Zum anderen geht es darum, auf Grundlage der Analyse der Öffentlichkeitskommunikation Bewegungen zu untersuchen, ob die darin vertretenen programmatischen Positionen noch verfassungskonform sind, oder bereits – systematisch – als rassistische Diskursmuster zu kategorisieren sind, die nicht (mehr) mit den Grundsätzen einer freiheitlich-liberalen Gesellschaftsordnung und der politischen Kultur einer „liberalen Gesellschaftsordnung“ zu vereinbaren sind.

Literatur
Bundesministerium des Inneren, für Bau und Heimat: Parteiverbot. URL: https://www.bmi.bund.de/DE/themen/verfassung/parteienrecht/parteiverbot/parteiverbot-node.html. Zugriff: 12.9.2020
Hafez (2017): A Complicated Relationship. Right-Wing Populism, Media Representation and Journalism Theory. In: Global Media Journal - German Edition 7(2).

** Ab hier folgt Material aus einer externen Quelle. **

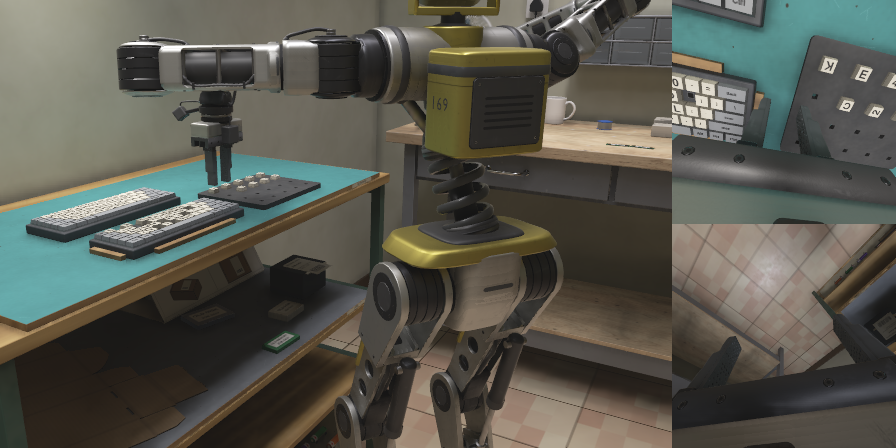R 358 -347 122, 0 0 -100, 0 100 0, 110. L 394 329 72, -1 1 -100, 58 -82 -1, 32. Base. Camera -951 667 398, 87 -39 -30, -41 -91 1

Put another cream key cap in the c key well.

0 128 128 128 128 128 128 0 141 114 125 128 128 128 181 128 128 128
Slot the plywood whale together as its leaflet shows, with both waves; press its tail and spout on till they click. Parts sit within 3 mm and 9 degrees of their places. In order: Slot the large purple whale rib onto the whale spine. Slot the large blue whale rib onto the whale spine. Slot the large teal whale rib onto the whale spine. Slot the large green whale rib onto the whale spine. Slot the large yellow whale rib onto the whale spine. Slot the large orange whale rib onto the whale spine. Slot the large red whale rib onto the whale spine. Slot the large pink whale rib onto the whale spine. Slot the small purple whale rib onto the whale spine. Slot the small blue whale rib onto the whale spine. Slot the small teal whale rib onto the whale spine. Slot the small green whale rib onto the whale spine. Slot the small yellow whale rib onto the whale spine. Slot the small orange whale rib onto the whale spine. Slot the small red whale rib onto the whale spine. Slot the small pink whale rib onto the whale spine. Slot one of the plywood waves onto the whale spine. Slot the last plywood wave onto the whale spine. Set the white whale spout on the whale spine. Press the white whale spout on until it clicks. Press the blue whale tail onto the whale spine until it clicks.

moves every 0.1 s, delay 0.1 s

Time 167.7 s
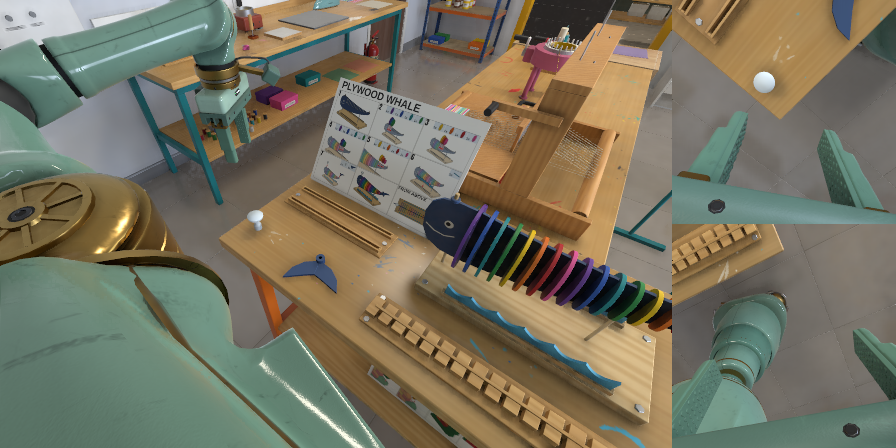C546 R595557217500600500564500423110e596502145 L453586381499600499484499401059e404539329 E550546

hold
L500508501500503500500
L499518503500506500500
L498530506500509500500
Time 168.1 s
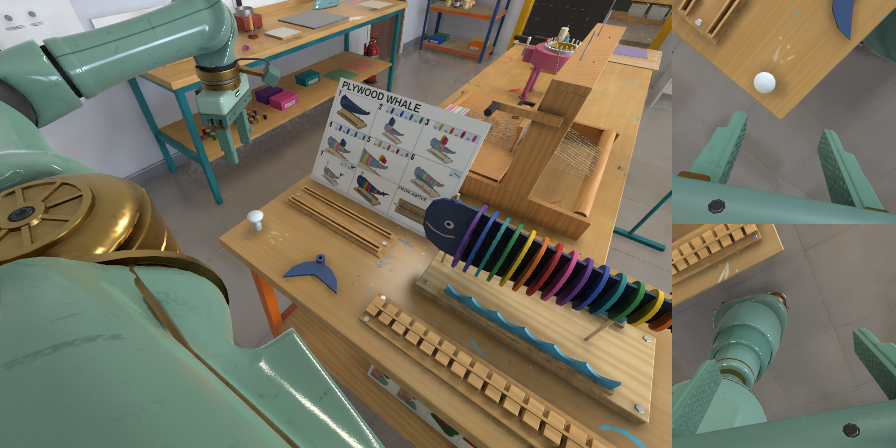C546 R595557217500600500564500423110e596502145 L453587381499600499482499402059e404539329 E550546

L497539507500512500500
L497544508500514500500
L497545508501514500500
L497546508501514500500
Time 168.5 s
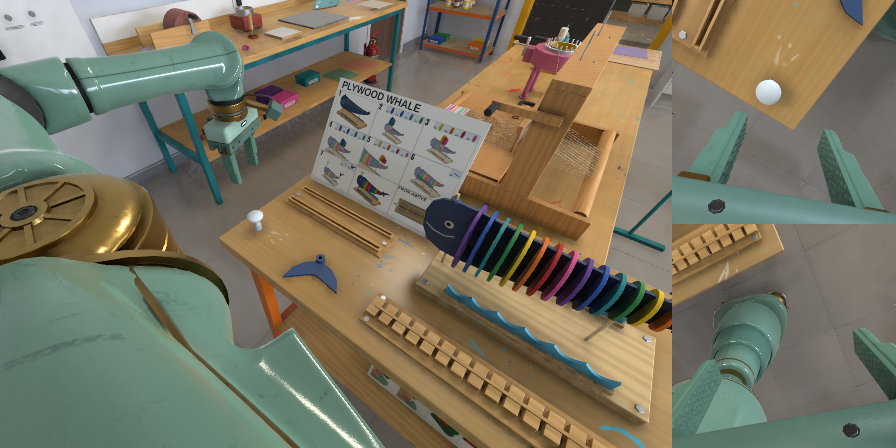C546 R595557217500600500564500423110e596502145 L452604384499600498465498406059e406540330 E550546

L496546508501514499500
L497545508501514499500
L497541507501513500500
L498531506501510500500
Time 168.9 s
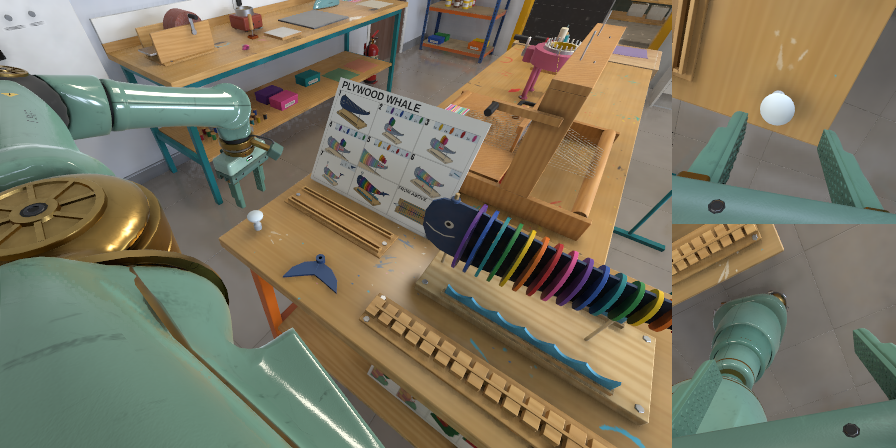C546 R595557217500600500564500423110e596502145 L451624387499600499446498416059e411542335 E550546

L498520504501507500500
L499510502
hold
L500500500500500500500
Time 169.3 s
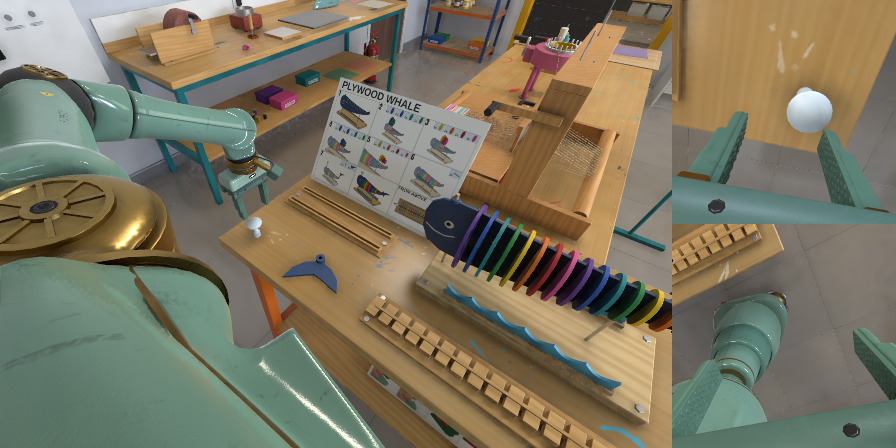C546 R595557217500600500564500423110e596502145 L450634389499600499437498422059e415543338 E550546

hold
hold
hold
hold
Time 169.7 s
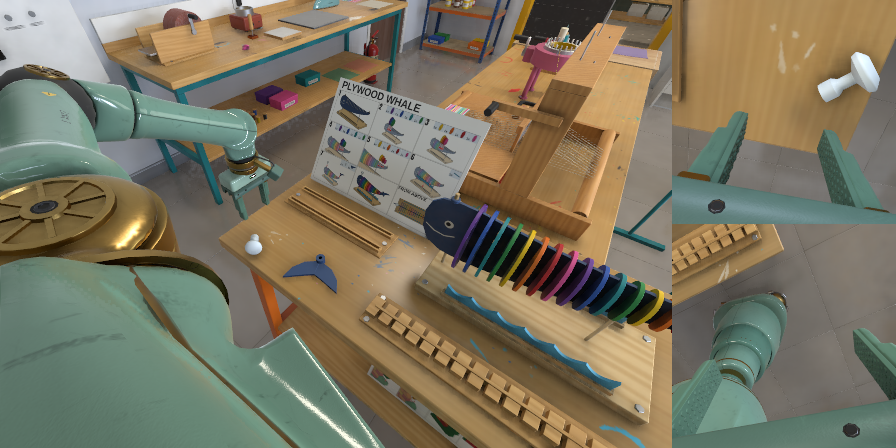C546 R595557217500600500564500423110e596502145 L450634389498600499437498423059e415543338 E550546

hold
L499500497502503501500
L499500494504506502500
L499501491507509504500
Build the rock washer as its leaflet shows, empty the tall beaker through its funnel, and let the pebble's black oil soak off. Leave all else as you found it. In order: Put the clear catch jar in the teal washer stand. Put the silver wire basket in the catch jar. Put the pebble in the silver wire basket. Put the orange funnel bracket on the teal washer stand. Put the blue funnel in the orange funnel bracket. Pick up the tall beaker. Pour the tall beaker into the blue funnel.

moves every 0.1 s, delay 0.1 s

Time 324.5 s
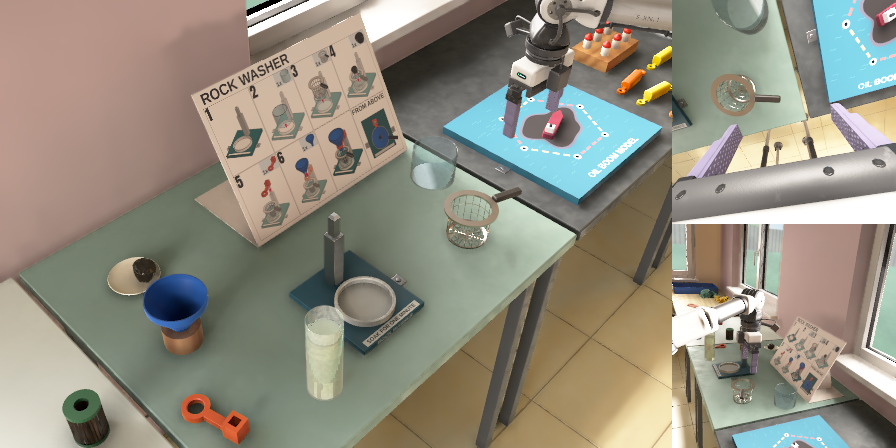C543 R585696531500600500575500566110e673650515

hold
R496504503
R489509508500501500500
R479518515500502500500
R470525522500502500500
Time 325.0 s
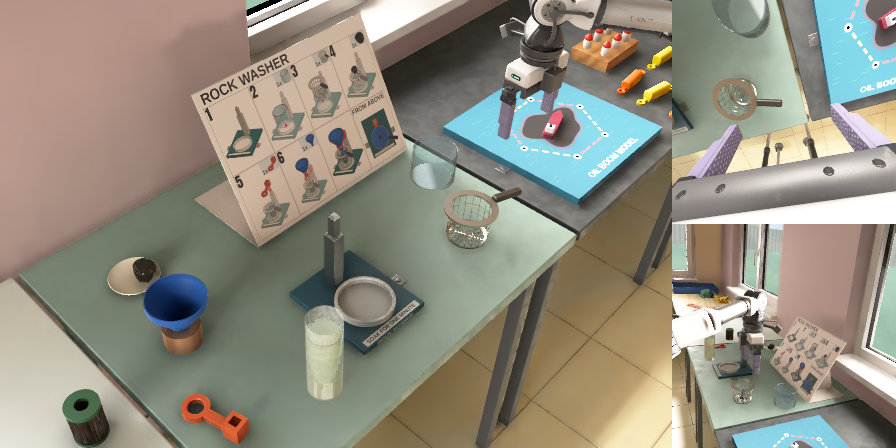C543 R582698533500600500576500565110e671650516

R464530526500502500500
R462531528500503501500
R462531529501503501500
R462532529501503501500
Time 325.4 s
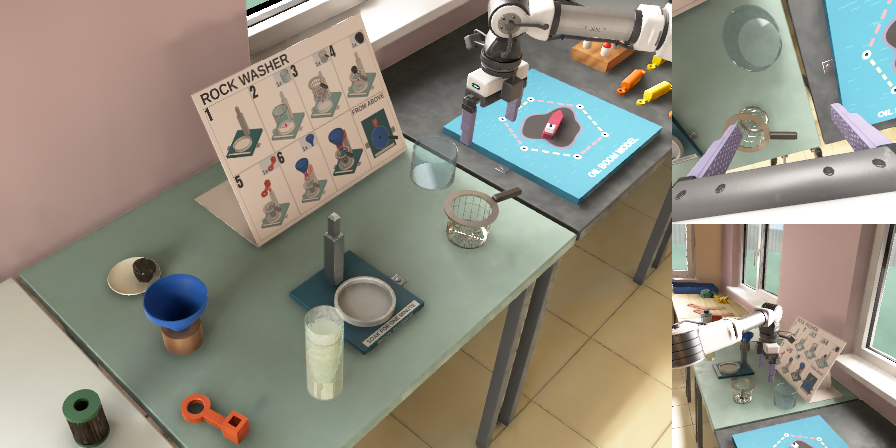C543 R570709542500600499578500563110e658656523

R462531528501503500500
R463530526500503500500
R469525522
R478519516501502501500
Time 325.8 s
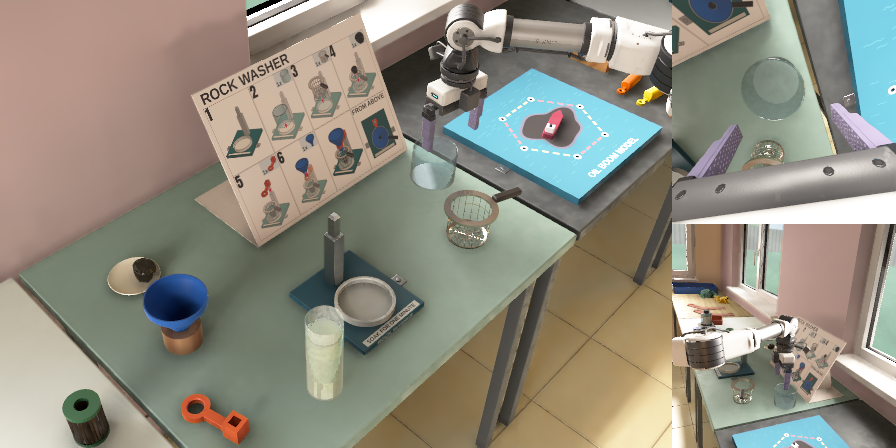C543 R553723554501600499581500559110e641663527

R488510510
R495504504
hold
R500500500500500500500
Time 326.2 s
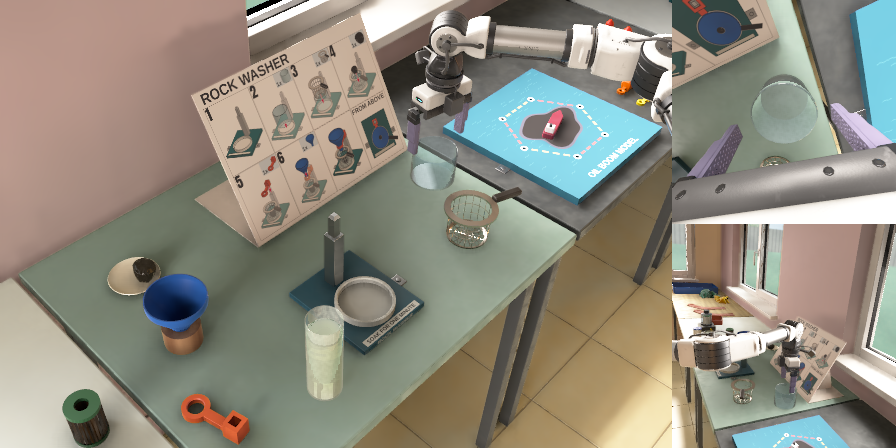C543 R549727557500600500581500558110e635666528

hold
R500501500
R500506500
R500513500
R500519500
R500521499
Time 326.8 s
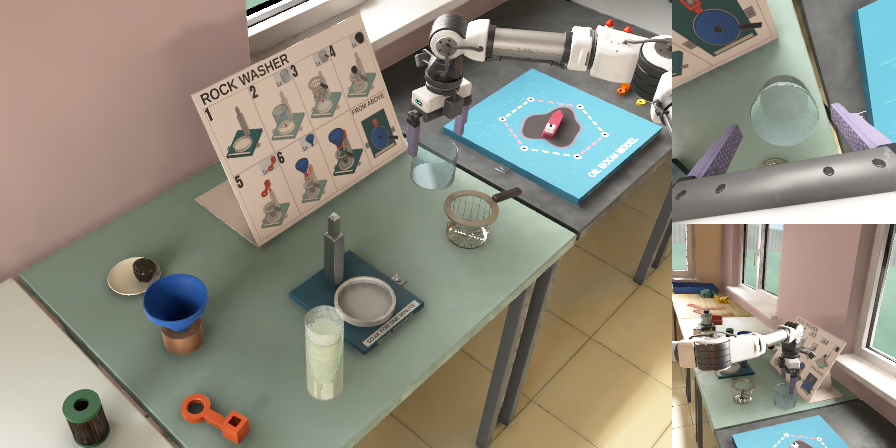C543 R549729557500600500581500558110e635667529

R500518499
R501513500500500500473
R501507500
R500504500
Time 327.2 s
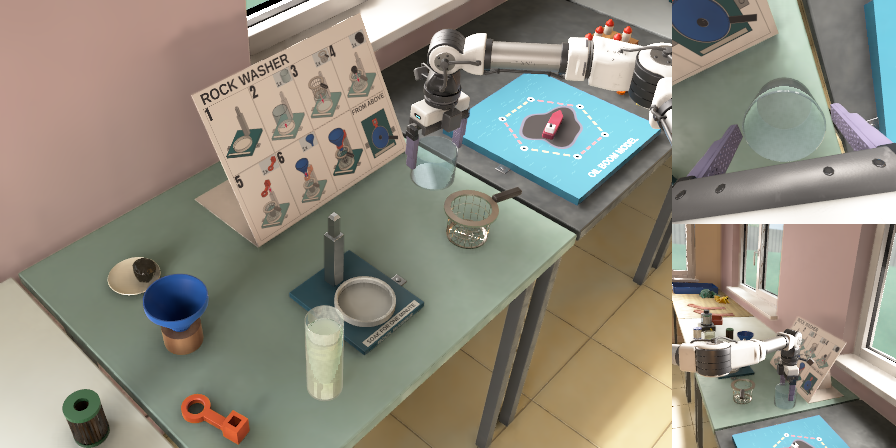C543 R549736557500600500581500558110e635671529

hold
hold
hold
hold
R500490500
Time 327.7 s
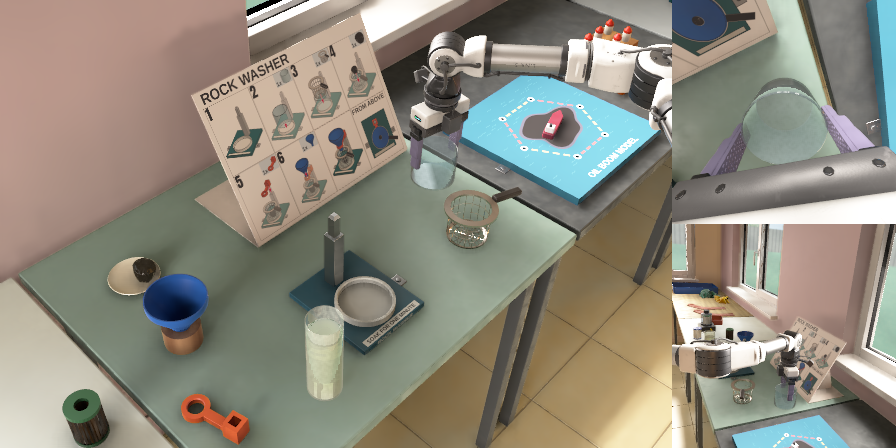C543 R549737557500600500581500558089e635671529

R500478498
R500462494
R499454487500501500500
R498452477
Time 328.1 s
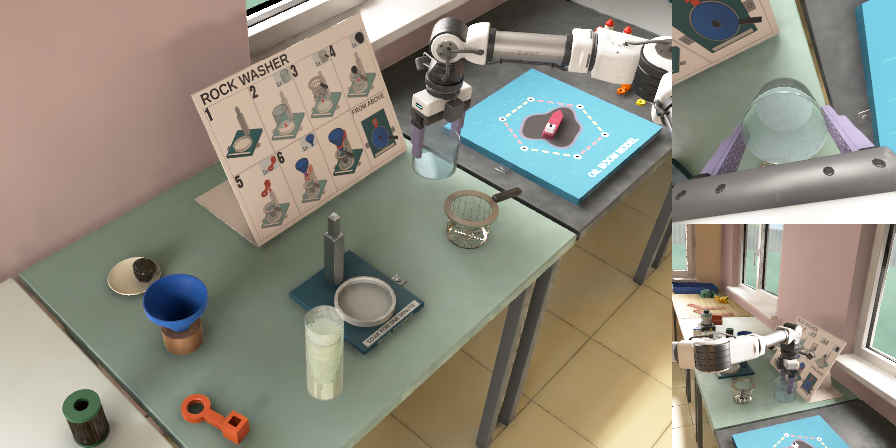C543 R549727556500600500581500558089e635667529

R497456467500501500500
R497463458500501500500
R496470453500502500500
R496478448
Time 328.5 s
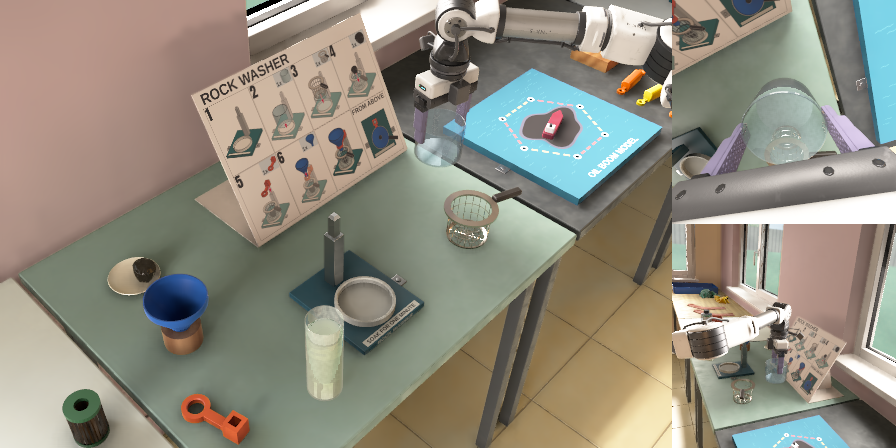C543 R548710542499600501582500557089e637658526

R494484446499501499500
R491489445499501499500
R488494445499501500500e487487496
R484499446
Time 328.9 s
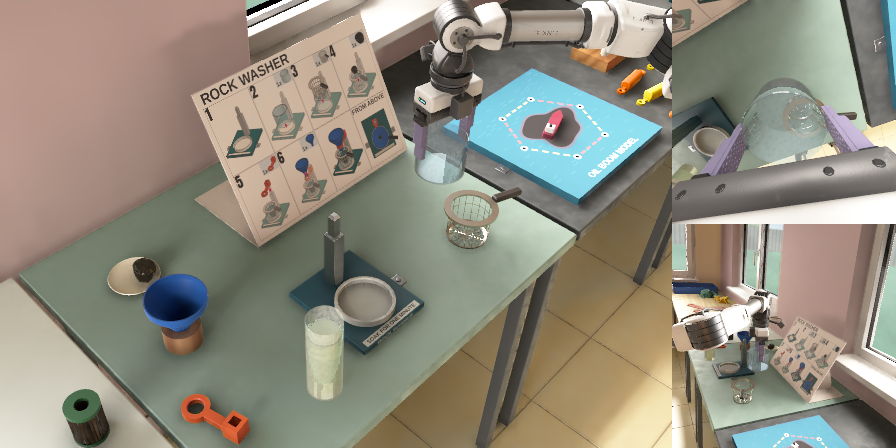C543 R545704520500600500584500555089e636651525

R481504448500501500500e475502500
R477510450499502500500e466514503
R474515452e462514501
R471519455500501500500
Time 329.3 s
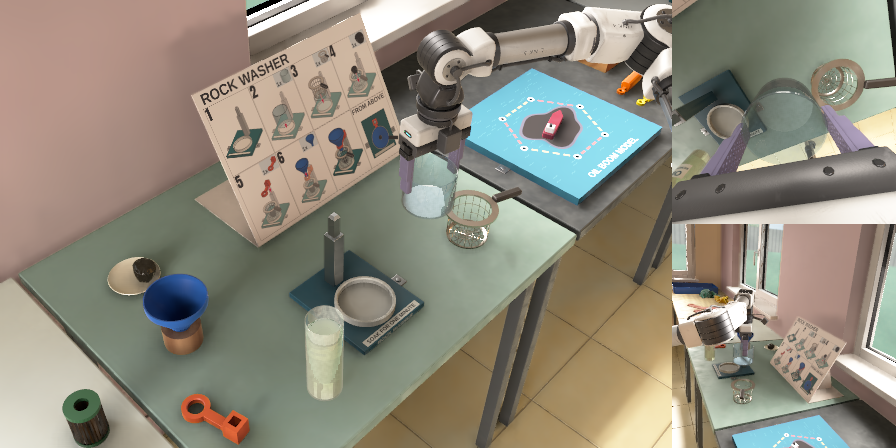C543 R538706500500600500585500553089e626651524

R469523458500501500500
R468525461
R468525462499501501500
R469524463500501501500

Meister, Andre/Biselli, Anna/Reuter, Markus (2019): Wir veröffentlichen das Verfassungsschutz-Gutachten zur AfD. URL:
https://netzpolitik.org/2019/wir-veroeffentlichen-das-verfassungsschutz-gutachten-zur-afd/. Zugriff: 25.8.2020.
Niedermayer, Oskar (2004): Wahlerfolge ethnozentristisch-autoritärer Parteien in Deutschland. In: Braun, Stephan, Hörsch, Daniel (Hg.): Rechte Netzwerke - eine Gefahr. Wiesbaden: 57–65.